The Invalid, Wolfgang Heimbach |
I am home in DC visiting my parents over Christmas and New Year's, an extended visit of a few weeks. My father's recently had a major operation (the Whipple surgery) because he was high-risk for pancreatic cancer. The recovery is harrowing. He's in pain, it's hard for him to eat, he's lost wait to point of looking like an entirely different person.
Still, it was a good Christmas, with my young nieces and nephew cavorting through the house, and the grown-ups lingering in conversation at the dinner table, and my dad cheering up considerably as the days went by.
Now the rest of the family's departed, leaving me and my parents, and some extra germs. My mom and I have both come down with a nasty bug my niece and sister-in-law were just getting over when they arrived.
Also there are the two dogs: high energy Cleo and aging Kramer, who is quickly coming un-house-broken.
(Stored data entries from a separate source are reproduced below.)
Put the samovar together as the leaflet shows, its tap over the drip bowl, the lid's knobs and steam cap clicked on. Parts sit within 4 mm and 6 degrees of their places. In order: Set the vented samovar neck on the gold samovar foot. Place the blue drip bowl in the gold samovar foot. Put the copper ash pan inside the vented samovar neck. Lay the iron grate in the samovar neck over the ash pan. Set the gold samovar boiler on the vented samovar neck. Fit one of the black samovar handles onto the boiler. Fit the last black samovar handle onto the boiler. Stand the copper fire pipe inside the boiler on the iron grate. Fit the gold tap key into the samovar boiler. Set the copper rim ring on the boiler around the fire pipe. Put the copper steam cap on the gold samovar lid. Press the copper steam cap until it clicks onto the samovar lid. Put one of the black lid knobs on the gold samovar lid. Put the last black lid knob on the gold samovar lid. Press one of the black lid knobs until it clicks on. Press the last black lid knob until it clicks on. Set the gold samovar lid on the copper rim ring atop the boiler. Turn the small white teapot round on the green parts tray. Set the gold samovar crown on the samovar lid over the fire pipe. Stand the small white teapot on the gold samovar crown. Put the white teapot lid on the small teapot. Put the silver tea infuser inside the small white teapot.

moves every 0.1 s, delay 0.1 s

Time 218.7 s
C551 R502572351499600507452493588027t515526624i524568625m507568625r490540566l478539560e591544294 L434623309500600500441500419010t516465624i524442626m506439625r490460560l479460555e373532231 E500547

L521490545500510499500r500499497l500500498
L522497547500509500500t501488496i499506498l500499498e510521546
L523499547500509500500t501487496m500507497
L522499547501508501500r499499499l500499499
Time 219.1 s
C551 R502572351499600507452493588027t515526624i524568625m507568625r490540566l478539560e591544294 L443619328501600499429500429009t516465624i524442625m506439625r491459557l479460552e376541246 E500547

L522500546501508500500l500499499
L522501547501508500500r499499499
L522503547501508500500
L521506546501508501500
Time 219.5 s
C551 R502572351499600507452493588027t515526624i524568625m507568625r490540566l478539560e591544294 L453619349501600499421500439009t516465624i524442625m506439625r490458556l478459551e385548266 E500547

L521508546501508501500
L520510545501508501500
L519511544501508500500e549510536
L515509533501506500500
Among this group of humans and animals, we all (except for perhaps Cleo) need some kind of special help.
So we're making each other cups of tea, cooking up chicken stock, encouraging each other to take naps, and discussing which nutritional supplements are the most palatable. My father bravely endures an episode of pain while I, still a little flu-ish, load the dogs into the car and take them to the dog park so my mom can get a break from taking Kramer out. None of us wants more pee on the carpet.
When my dad's not in pain, he tidies up the kitchen and takes Kramer on short walks. My mom does the laundry, because my mold allergy is too severe for me to go into the basement laundry room. I do as many dishes as possible, thinking always of the countless dishes my parents did when I lived here, during the endless years (in reality five) I lay in bed with undiagnosed Lyme disease. (I can never do enough dishes to repay them for all they did for me.)
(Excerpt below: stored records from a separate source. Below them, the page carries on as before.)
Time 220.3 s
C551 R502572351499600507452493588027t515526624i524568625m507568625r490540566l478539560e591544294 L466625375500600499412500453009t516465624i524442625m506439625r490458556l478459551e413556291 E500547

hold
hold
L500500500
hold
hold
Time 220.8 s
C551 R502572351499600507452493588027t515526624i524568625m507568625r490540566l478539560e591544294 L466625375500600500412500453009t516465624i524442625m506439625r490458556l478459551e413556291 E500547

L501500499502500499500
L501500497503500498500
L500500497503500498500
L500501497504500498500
My father seems to almost prefer getting through his periodic bouts of pain on his own, but afterwards he wants to talk about what's happening to him, how he's juggling tiny meals and antibiotics and oxycodone (which he hates taking), not to mention a drainage tube sticking out of his side to help clear a post-surgical infection. So I sit and listen, wishing there were more I could do.
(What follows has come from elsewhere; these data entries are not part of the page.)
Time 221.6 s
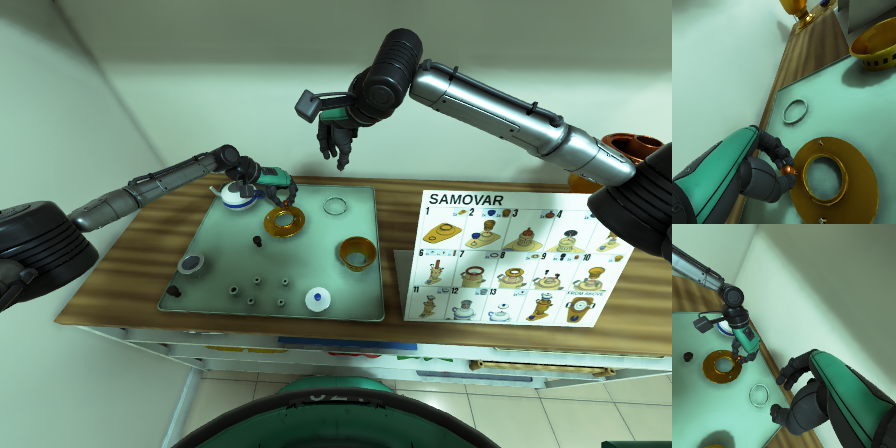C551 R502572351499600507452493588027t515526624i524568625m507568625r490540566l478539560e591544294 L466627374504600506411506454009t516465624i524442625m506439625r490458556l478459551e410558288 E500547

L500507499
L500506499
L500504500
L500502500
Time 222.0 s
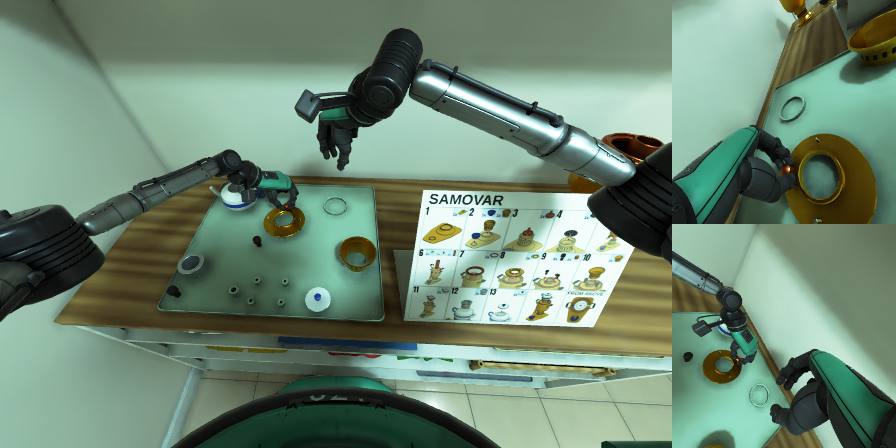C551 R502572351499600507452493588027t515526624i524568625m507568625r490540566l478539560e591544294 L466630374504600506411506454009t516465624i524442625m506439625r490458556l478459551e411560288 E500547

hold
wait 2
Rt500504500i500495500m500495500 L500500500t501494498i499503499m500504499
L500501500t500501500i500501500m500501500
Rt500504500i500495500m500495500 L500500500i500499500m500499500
We all help Kramer get up and down the stairs. She wants to go up and down the stairs, far more than we want her to, because she gets confused and stops halfway up or down, unable to take another step and squeaking in senile distress. Someone walking alongside her solves this. We trudge up and down the stairs with her, giving her words of encouragement. And when Kramer has an accident despite all the trips outside, my mom patiently cleans the carpet.
Life is suffering, I can't help thinking. Maybe not all the time, the way Buddha declared, but a large part of it. Samsara slapstick. And when another day of samsara is done we sit down to dinner, transported to another, more glamorous world of suffering, a film noir starring Bogart and Bacall.